WARNING: there are significant security concerns with using KSM, and multiple exploits have been demonstrated that are enabled by using KSM. Only use KSM when you fully trust the VMs that are running in your environment. See KSM Security Issue - CVE-2024-0564 for additional details.
If achieving a higher density of virtual machines in your OpenShift Virtualization cluster is something that you want to achieve, then read on.
Testing Process
In order to see how this works, we are going to need a way to create multiple virtual machines, that start up and then consume memory. We could create multiple virtualMachine definitions, and apply them one at a time, but instead, we are going to use a feature of KubeVirt, called the VirtualMachinePool to test that our memory changes are working. What is a VirtualMachinePool? VirtualMachinePools are similar to Kubernetes Deployments but for VirtualMachines. We can define what a requested VirtualMachine should look like, and how many of those Virtual Machines we want, and Kubevirt will work to ensure that there are that many copies of the Virtual Machine running. This is a special use case for virtual machines, as it makes them much more ephemeral in nature allowing you to scale them up and down at a very quick rate. We will use this to scale up the number of VMs running in our cluster and scale them back down as needed.

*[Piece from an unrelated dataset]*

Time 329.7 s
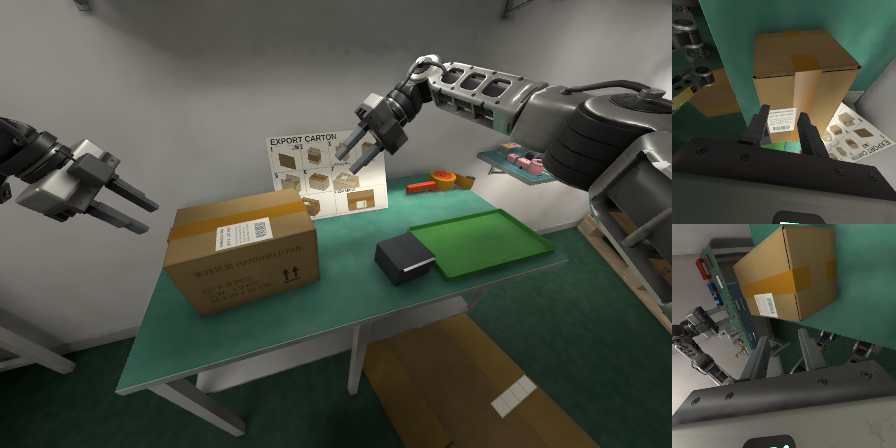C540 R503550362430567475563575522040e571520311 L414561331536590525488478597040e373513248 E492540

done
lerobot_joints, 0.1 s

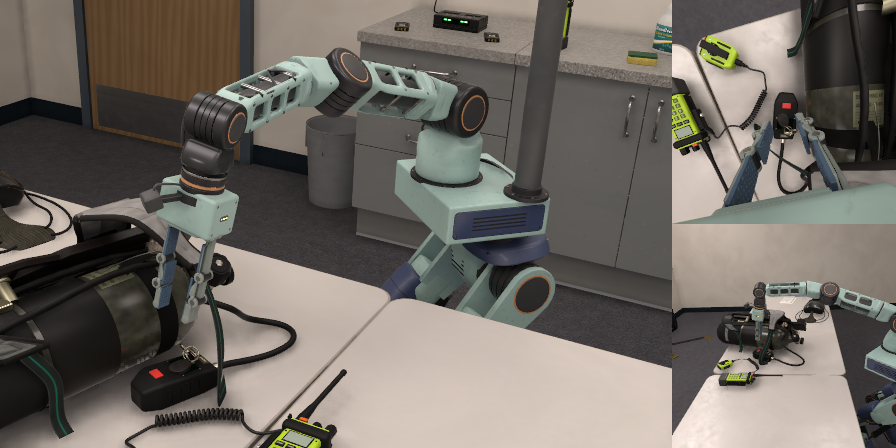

WARNING: VirtualMachinePools are NOT a supported construct by Red Hat in OpenShift Virtualization. We are taking advantage of an upstream feature as part of this blog to simplify testing. Don’t go using VirtualMachinePools in OCPV for production, as Red Hat support will not be able to help you with this feature.

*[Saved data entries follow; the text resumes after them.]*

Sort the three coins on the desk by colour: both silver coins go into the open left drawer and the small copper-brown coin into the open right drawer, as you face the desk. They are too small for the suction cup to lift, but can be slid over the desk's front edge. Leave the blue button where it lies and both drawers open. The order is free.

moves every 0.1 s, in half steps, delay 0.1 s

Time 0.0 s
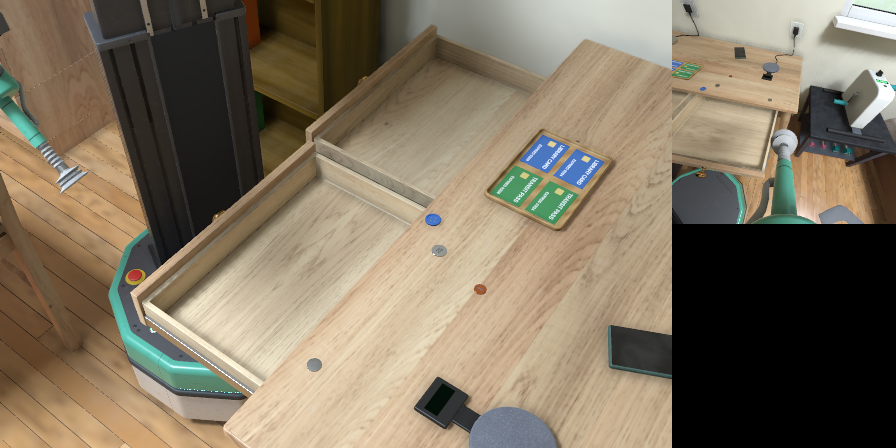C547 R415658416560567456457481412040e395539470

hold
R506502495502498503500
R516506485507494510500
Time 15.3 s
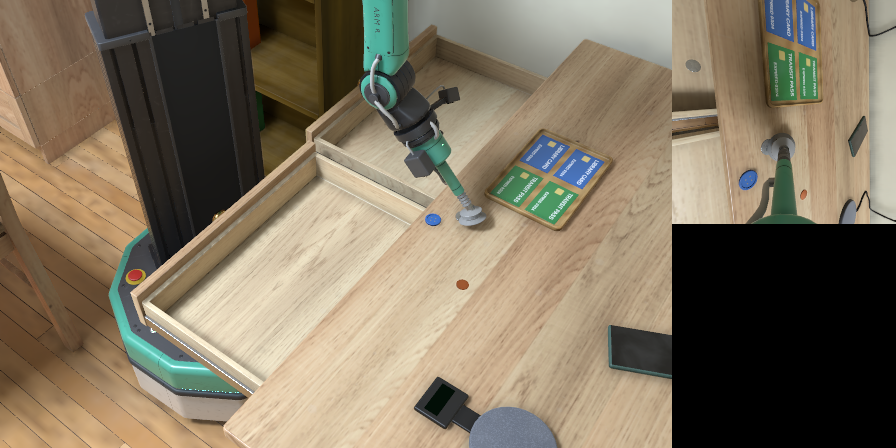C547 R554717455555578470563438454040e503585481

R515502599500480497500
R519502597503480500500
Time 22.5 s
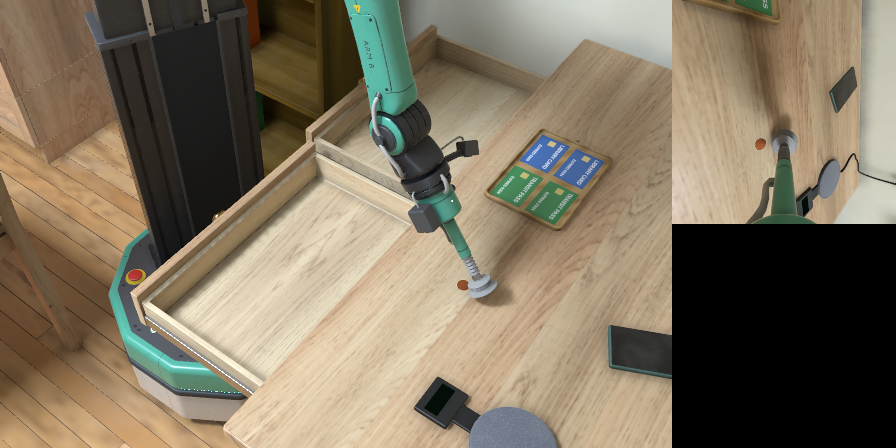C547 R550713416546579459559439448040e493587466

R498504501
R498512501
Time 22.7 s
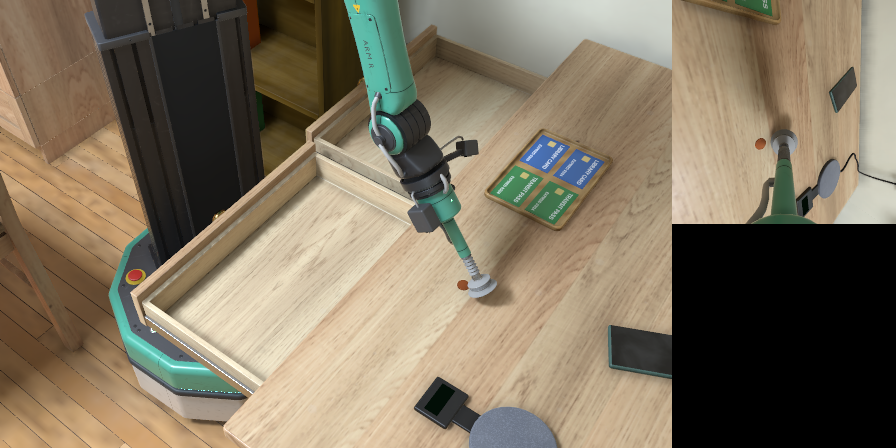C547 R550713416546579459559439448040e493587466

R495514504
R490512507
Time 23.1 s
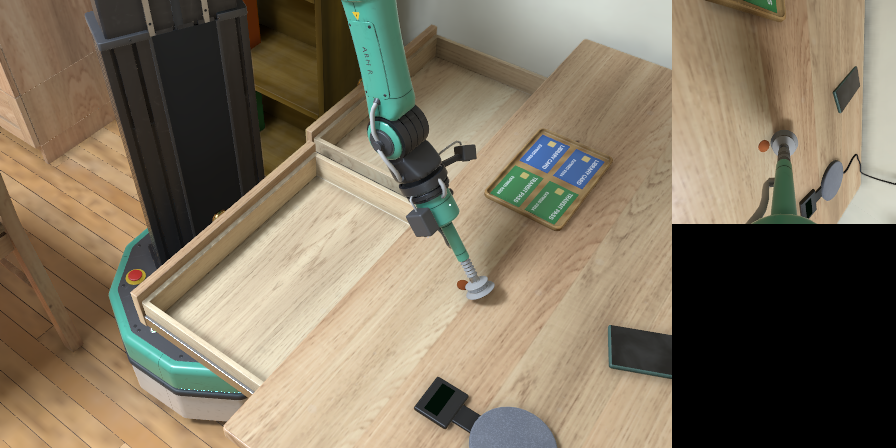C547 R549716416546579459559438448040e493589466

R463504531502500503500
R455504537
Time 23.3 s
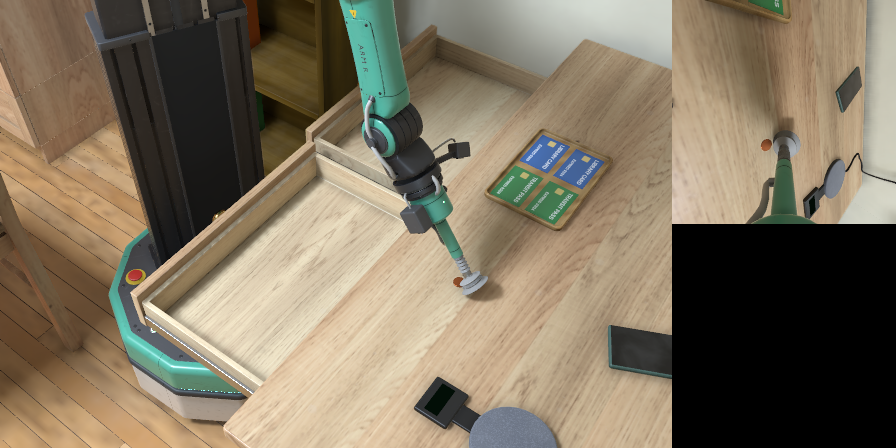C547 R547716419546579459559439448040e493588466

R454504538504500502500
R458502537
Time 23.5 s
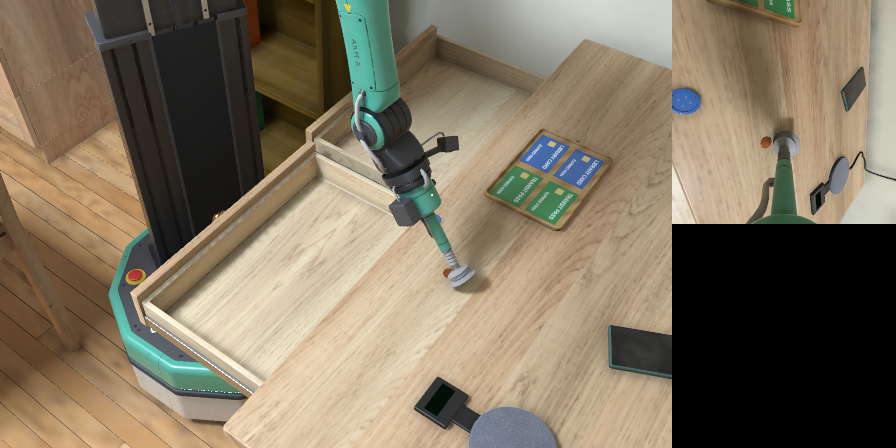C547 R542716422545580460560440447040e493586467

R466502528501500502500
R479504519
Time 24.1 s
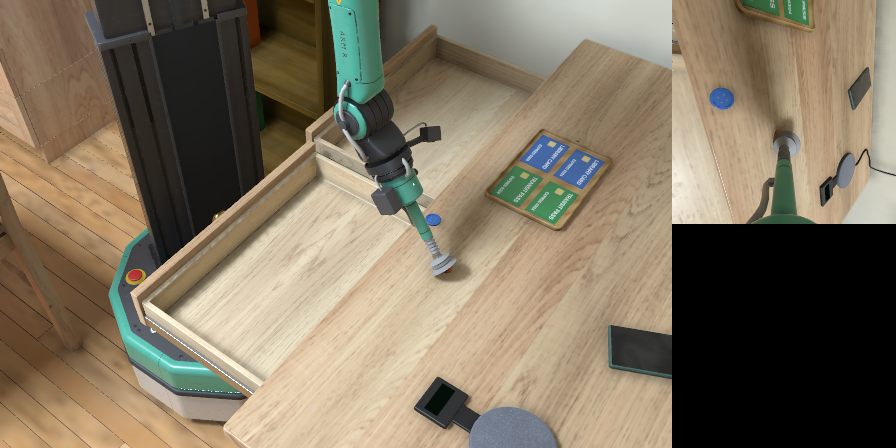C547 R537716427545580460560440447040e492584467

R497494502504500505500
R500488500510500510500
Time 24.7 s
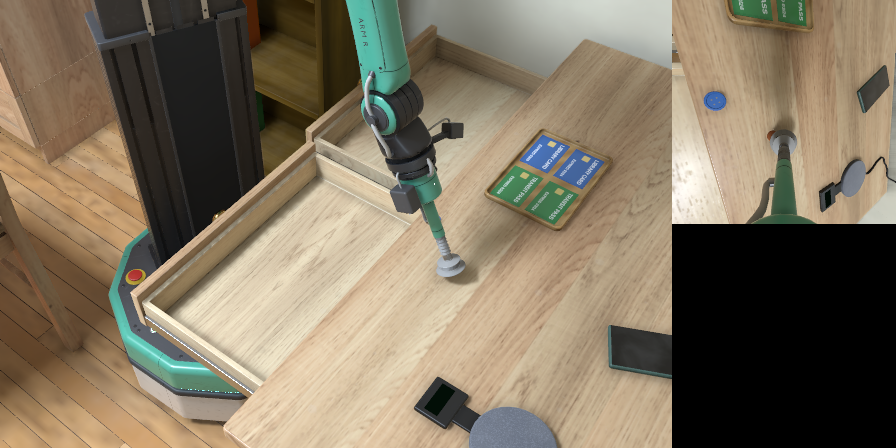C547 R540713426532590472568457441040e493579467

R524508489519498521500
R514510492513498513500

We will also take advantage of the ability to configure each of these VMs with some additional software and then run some specific commands to consume memory after they boot. We will do this using the cloudInitNoCloud to install the stress-ng application and then run two commands to quickly consume memory in each VM we create.

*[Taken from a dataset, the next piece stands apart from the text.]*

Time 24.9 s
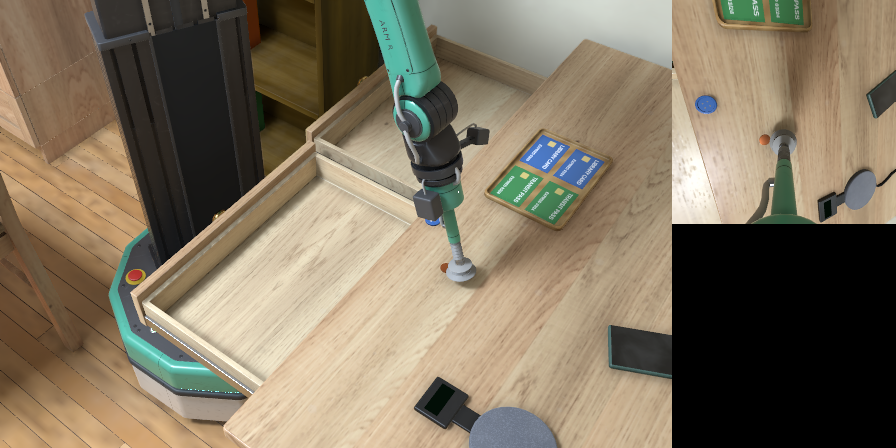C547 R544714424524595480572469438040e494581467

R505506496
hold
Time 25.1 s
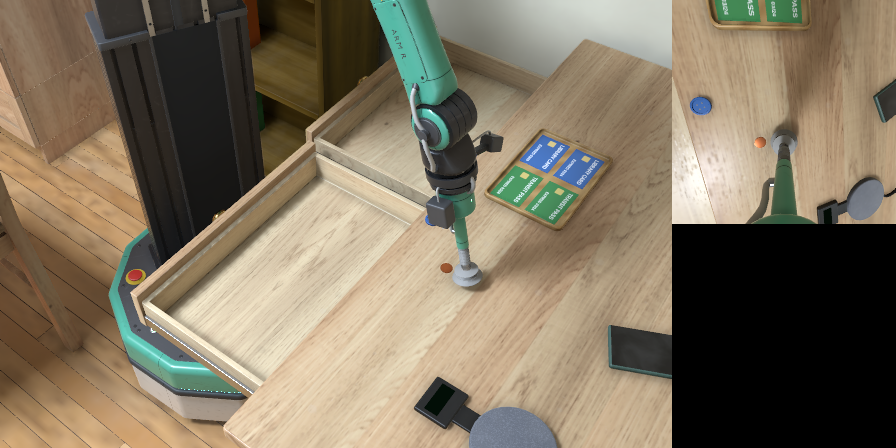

Create a file called vm-pool-fedora.yml
with the following contents. We will start off with “0” replicas and then scale it up later.
apiVersion: pool.kubevirt.io/v1alpha1
kind: VirtualMachinePool
metadata:
name: vm-pool-fedora
spec:
replicas: 0
selector:
matchLabels:
kubevirt.io/vmpool: vm-pool-fedora
virtualMachineTemplate:
metadata:
creationTimestamp: null
labels:
kubevirt.io/vmpool: vm-pool-fedora
spec:
runStrategy: Always
template:
metadata:
creationTimestamp: null
labels:
kubevirt.io/vmpool: vm-pool-fedora
spec:
domain:
devices:
disks:
- disk:
bus: virtio
name: containerdisk
- disk:
bus: virtio
name: cloudinitdisk
memory:
guest: 4096Mi
terminationGracePeriodSeconds: 0
volumes:
- containerDisk:
image: quay.io/kubevirt/fedora-cloud-container-disk-demo
name: containerdisk
- cloudInitNoCloud:
userData: |
#cloud-config
password: fedora
chpasswd: { expire: False }
ssh_pwauth: True
disable_root: false
package_update: true
packages:
- stress-ng
runcmd:
- dd if=/dev/zero of=/run/memfill bs=1M count=1900
- stress-ng --vm-bytes $(awk '/MemAvailable/{printf "%d\n", $2 * 0.4;}' < /proc/meminfo)k --vm-hang 0 -m 1
name: cloudinitdisk
Let’s go ahead and create a new Project, and then apply our yaml
$ oc new-project overcommit
$ oc create -f vm-pool-fedora.yml
Now lets scale this VM pool up and create one replica:
$ oc scale vmpool vm-pool-fedora --replicas 1
virtualmachinepool.pool.kubevirt.io/vm-pool-fedora scaled
Give the VM a few minutes to start, and then take a look at the memory usage in the UI console:
Go ahead and scale up the number of replicas on your cluster until you can no longer start the VMS. This will allow us to know what your cluster can run, without enabling all of the options to enable overcommit.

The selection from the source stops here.